А так как Академии свойственно не выдвигать никакого своего решения, а одобрять то, что выглядит наиболее похожим на истину, сопоставлять доводы, выставлять то, что можно сказать о каждом из мнений, отнюдь не пуская в ход свой авторитет, но предоставляя слушателям полную свободу выбора между ними, то и мы будем придерживаться этого обычая, который передан Сократом. Этим методом мы с тобой, брат Квинт, если тебе угодно, и будем как можно чаще пользоваться»[926].
«Для меня, – сказал Квинт, – не может быть ничего более приятного».
После этих слов мы поднялись.
О судьбе
I. (1) …поскольку[927] относится к нравам, к тому, что греки называют ήθος; мы же эту часть философии обычно называем «О нравах»[928], но, чтобы обогатить наш латинский язык, лучше присвоить ей особое название – «моральная» (moralis)[929].
Следует также объяснить значение и смысл тех высказываний, которые греки называют αξιώµατα, т. е. тех, в которых говорится что-нибудь о будущем и о том, что может состояться или не состояться. Вопрос об их значении является темным. Философы называют их высказываниями περί δυνατών. И все это относится к «логике», которую я называю искусством рассуждения.
В других моих книгах: «О природе богов», а также «О дивинации» я поступал таким образом, чтобы дать возможность каждой из сторон без перерыва высказать свои мнения, а читателю, чтобы легче было одобрить то, что ему покажется наиболее заслуживающим одобрения[930]. Но в этом рассуждении о судьбе некоторое случайное обстоятельство послужило мне помехой к применению этого метода.

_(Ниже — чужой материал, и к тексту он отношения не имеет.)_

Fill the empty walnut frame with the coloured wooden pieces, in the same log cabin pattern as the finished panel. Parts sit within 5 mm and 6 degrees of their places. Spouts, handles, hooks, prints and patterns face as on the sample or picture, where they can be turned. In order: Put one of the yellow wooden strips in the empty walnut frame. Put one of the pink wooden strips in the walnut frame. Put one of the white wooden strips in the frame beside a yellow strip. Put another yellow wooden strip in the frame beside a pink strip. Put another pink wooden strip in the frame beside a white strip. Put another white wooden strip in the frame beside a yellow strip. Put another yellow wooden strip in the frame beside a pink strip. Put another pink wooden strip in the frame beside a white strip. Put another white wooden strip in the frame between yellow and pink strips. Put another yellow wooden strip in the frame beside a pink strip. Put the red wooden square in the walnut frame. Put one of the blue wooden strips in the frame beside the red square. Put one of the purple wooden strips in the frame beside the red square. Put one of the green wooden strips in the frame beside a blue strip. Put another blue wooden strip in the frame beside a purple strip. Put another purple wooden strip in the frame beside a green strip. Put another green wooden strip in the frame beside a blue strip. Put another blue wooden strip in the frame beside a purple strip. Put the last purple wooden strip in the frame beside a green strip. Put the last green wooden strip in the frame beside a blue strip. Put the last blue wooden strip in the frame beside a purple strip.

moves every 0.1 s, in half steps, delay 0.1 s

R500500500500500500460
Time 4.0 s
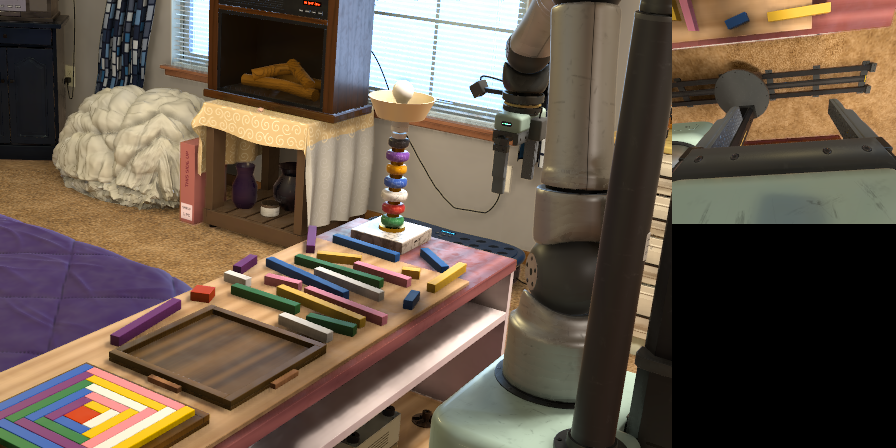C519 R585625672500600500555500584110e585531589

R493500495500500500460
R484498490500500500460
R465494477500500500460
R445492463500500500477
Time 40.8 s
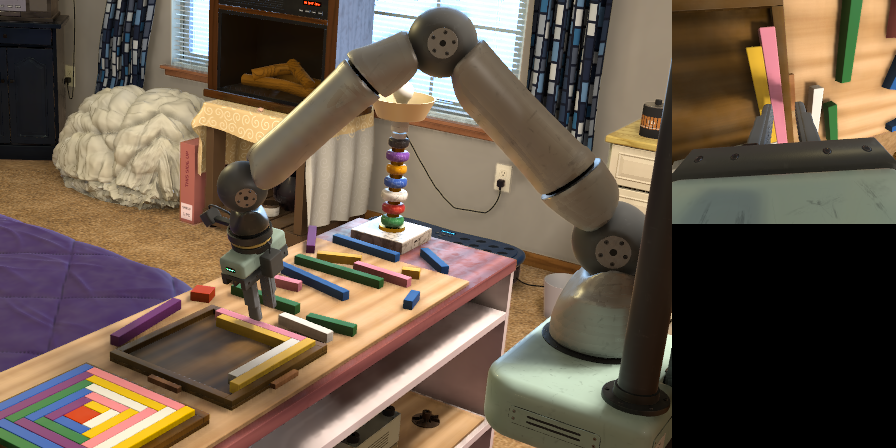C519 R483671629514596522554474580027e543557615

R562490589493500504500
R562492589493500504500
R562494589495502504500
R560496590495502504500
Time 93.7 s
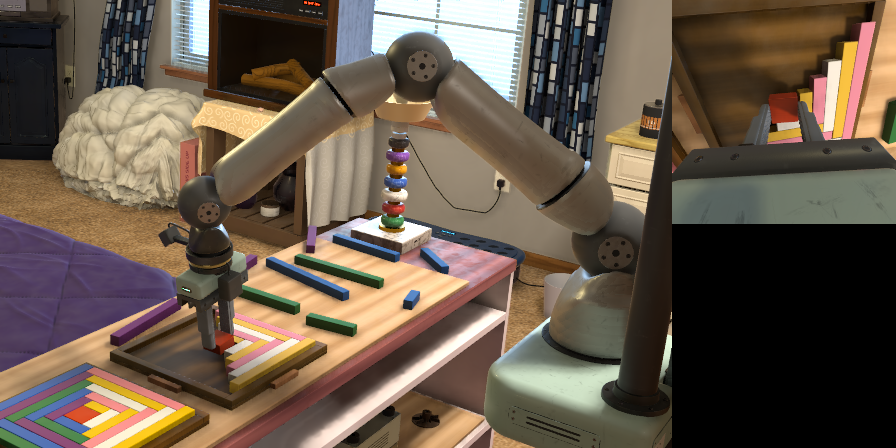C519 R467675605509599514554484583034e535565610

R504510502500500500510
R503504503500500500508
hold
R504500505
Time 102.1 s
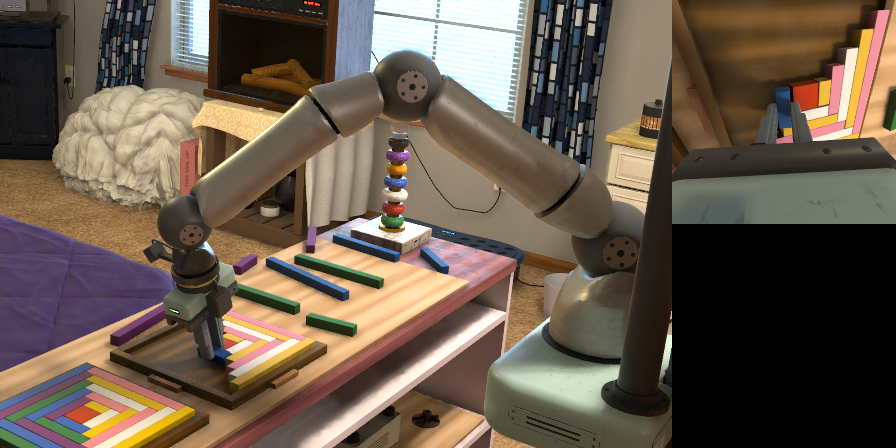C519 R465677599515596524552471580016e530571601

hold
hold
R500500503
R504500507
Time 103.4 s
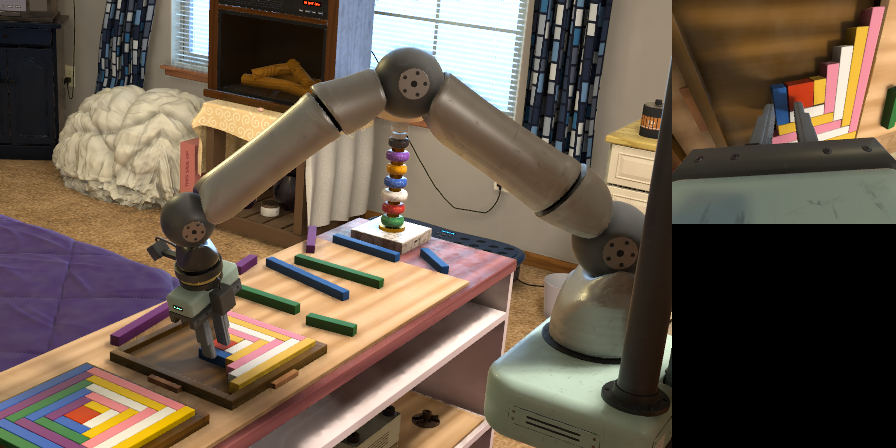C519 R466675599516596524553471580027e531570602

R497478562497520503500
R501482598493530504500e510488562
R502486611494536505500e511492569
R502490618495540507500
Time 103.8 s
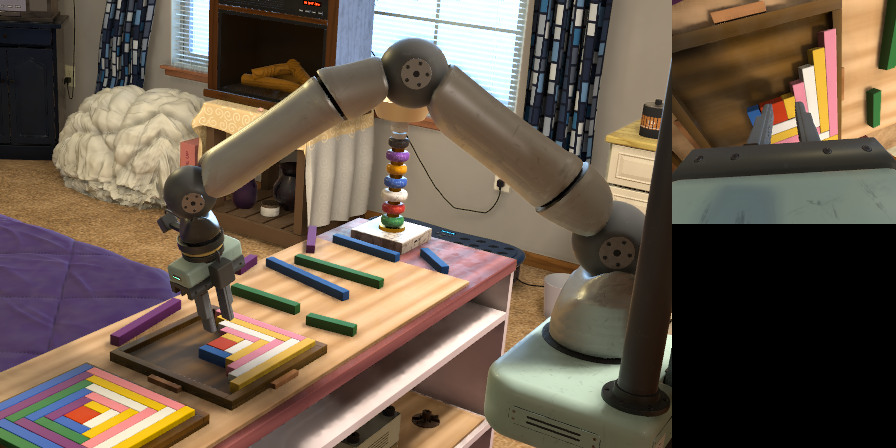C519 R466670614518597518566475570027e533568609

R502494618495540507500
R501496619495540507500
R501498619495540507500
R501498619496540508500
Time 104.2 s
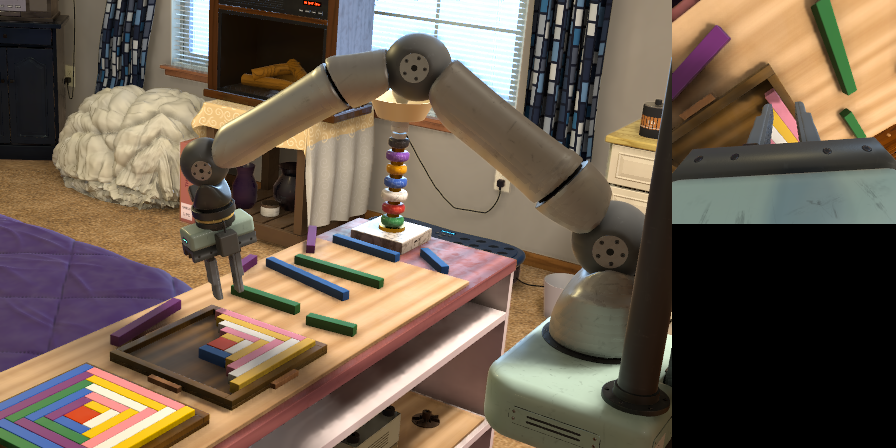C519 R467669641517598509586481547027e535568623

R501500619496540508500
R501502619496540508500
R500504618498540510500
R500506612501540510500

(2) Случилось так, что, когда я находился в своем Путеоланском имении[931], в тех местах в то же время находился и Гирций, незадолго до того избранный консулом и один из лучших моих друзей, человек чрезвычайно увлекшийся теми же занятиями, которым и я с юных лет предавался. Мы много времени проводили вместе, чаще всего обсуждая разные планы, как добиться установления мира и согласия между гражданами. После гибели Цезаря, казалось, везде появились семена новых волнений, и мы считали, что их необходимо было избежать. Почти все наши беседы сводились к обсуждению этих вопросов, и это продолжалось ряд дней. Но как-то Гирций пришел ко мне в такой день, который оказался свободней обычного от посетителей. Сперва мы поговорили о том, что было предметом наших разговоров ежедневно и как бы узаконенно – о мире и спокойствии.
II. (3) Затем Гирций сказал: «Теперь ты, хотя упражнения в ораторском искусстве совсем, я надеюсь, не оставил, но, наверно, на первое место поставил философию. Так не могу ли я послушать от тебя что-нибудь?»[932]
«Ты можешь, – говорю, – и послушать, и сам поговорить. Я действительно, – это ты верно сказал, – не оставил занятий ораторским искусством, которым, как я слышал, и ты в последнее время загорелся, хотя и чересчур пылко. И то, чем я сейчас занимаюсь, не только не ослабляет это искусство, но даже дает ему пищу для роста. Ведь ораторское искусство имеет много общего с той философской системой, которой мы следуем[933]: оратор заимствует у Академии тонкость мысли, а взамен отдает ей изобилие и красоту речи. Так что, – говорю, – поскольку в нашей власти оба занятия, сегодня тебе выбирать, каким ты предпочитаешь насладиться». Гирций на это ответил: «Очень любезно с твоей стороны, и это очень похоже на тебя, ты ведь всегда охотно шел навстречу моему усердию. (4) Но так как с твоими мнениями об искусстве красноречия я достаточно знаком, и тебя я часто слушал и буду слушать, а твои „Тускуланские беседы“ показывают, что ты действительно следуешь этому методу академиков: при обсуждении оспаривать любые выдвинутые положения, то сейчас я хотел бы, если это тебя не затруднит, предложить некоторую тему, о чем я послушал бы». «Разве меня может что-нибудь затруднить, если тебе это будет приятно, – сказал я, – но учти, что слушать ты будешь римлянина и человека, который робко вступает в этот род обсуждений и притом вернулся к подобного рода занятиям после долгого перерыва».